Aude Pariset (b. 1983 Versailles, lives in Berlin) works with numerous digital-era image-reproduction methods in her works. For this, she adapts motifs primarily from consumer advertising such as cosmetics, technology, or fashion and their mechanisms of seduction. She collages these into her own compositions, marked by the rapid availability and equally rapid disintegration of images in online culture. In Bright Day Steering (2014) she prints windsurf sails with fragmented images from the realm of pharmaceutical companies. In this way, the artist interweaves images of corporate design and sport, subtly addressing how our daily life is shaped by the relevant aesthetics of youthfulness, health, perfection, and optimization, as well as individuality and freedom.
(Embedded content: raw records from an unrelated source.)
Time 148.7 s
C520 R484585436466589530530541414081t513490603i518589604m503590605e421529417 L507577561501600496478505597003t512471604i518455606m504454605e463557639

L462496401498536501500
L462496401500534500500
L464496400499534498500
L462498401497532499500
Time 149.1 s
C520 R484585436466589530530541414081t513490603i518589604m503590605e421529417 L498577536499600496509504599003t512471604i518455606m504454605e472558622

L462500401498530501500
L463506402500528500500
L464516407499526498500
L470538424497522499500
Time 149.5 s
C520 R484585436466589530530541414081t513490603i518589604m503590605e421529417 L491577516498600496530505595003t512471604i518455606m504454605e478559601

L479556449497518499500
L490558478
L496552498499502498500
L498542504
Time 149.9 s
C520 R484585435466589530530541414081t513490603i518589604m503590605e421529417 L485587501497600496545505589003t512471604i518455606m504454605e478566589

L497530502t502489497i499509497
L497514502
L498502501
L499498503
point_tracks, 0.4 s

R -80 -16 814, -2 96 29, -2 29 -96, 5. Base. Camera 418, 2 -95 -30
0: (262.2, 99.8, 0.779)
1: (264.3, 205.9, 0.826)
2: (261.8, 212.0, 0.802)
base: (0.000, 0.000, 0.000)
Processes of disintegration repeatedly play an important role in Pariset’s artistic practice. Working together with Juliette Bonneviot, a larger work series entitled Last Spring / Summer was created. Here, image fragments from cosmetics advertising, and drawings applied on top of these, were exposed to a process of disintegration inside water tanks. Pariset and Bonneviot thus create their own unique aesthetic of dissolution and fleetingness.

 

Helga Wretman (b. 1985 Stockholm, lives in Berlin) is known for her Fitness for Artist Interviews produced by Arte Creative. Wretman is an artist, fitness freak, and stuntwoman all-in-one. She jumps into action as a personal trainer for fellow artists, who she asks questions of concerning their artistic practice during a workout personally tailored to their artistic work. For the opening of the exhibition she presents a new performance developed specially for the exhibition. With a touch of irony, she massages and interviews artists from the exhibition on a massage table. In a tongue-in-cheek approach, the bodies and minds of the artists are brought back into alignment, and, in meditative relaxation, creative energy flows freely. The conversations are recorded and visitors are then invited to lie down on the massage table and watch the interviews on a monitor through the face hole in the table.